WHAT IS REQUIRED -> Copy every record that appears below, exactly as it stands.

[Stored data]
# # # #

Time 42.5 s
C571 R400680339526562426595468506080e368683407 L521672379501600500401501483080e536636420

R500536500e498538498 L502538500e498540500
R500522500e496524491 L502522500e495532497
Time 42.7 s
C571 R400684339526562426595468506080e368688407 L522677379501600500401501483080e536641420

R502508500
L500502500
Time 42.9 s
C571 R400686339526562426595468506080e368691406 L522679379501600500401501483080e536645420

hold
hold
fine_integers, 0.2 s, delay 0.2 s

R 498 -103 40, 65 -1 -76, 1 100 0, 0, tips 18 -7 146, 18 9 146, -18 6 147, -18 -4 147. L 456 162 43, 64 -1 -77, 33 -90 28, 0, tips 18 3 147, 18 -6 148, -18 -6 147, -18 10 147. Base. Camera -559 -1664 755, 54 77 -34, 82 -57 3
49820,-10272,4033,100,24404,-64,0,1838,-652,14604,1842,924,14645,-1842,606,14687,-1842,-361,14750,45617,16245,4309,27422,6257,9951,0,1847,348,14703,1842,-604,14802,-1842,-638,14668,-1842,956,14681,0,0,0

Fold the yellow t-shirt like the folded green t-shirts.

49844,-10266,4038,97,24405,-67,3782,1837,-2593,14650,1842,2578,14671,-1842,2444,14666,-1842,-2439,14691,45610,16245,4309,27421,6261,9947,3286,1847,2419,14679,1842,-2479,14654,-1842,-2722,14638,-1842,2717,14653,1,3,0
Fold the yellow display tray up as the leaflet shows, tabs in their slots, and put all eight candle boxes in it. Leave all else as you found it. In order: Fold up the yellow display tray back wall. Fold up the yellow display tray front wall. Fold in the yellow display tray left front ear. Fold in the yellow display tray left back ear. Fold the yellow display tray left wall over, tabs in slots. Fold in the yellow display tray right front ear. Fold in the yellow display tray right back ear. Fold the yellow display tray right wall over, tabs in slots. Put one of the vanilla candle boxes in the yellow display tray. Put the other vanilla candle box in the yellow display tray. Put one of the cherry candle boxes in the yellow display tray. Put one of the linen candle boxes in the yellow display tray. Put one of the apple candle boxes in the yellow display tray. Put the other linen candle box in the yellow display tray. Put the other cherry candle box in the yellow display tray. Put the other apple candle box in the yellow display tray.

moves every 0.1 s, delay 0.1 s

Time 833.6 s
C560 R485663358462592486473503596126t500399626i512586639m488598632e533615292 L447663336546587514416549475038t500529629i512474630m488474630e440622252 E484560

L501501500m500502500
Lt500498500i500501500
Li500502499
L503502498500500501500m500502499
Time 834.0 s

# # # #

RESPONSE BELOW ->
Time 42.5 s
C571 R400680339526562426595468506080e368683407 L521672379501600500401501483080e536636420

R500536500e498538498 L502538500e498540500
R500522500e496524491 L502522500e495532497
Time 42.7 s
C571 R400684339526562426595468506080e368688407 L522677379501600500401501483080e536641420

R502508500
L500502500
Time 42.9 s
C571 R400686339526562426595468506080e368691406 L522679379501600500401501483080e536645420

hold
hold
fine_integers, 0.2 s, delay 0.2 s

R 498 -103 40, 65 -1 -76, 1 100 0, 0, tips 18 -7 146, 18 9 146, -18 6 147, -18 -4 147. L 456 162 43, 64 -1 -77, 33 -90 28, 0, tips 18 3 147, 18 -6 148, -18 -6 147, -18 10 147. Base. Camera -559 -1664 755, 54 77 -34, 82 -57 3
49820,-10272,4033,100,24404,-64,0,1838,-652,14604,1842,924,14645,-1842,606,14687,-1842,-361,14750,45617,16245,4309,27422,6257,9951,0,1847,348,14703,1842,-604,14802,-1842,-638,14668,-1842,956,14681,0,0,0

Fold the yellow t-shirt like the folded green t-shirts.

49844,-10266,4038,97,24405,-67,3782,1837,-2593,14650,1842,2578,14671,-1842,2444,14666,-1842,-2439,14691,45610,16245,4309,27421,6261,9947,3286,1847,2419,14679,1842,-2479,14654,-1842,-2722,14638,-1842,2717,14653,1,3,0
Fold the yellow display tray up as the leaflet shows, tabs in their slots, and put all eight candle boxes in it. Leave all else as you found it. In order: Fold up the yellow display tray back wall. Fold up the yellow display tray front wall. Fold in the yellow display tray left front ear. Fold in the yellow display tray left back ear. Fold the yellow display tray left wall over, tabs in slots. Fold in the yellow display tray right front ear. Fold in the yellow display tray right back ear. Fold the yellow display tray right wall over, tabs in slots. Put one of the vanilla candle boxes in the yellow display tray. Put the other vanilla candle box in the yellow display tray. Put one of the cherry candle boxes in the yellow display tray. Put one of the linen candle boxes in the yellow display tray. Put one of the apple candle boxes in the yellow display tray. Put the other linen candle box in the yellow display tray. Put the other cherry candle box in the yellow display tray. Put the other apple candle box in the yellow display tray.

moves every 0.1 s, delay 0.1 s

Time 833.6 s
C560 R485663358462592486473503596126t500399626i512586639m488598632e533615292 L447663336546587514416549475038t500529629i512474630m488474630e440622252 E484560

L501501500m500502500
Lt500498500i500501500
Li500502499
L503502498500500501500m500502499
Time 834.0 s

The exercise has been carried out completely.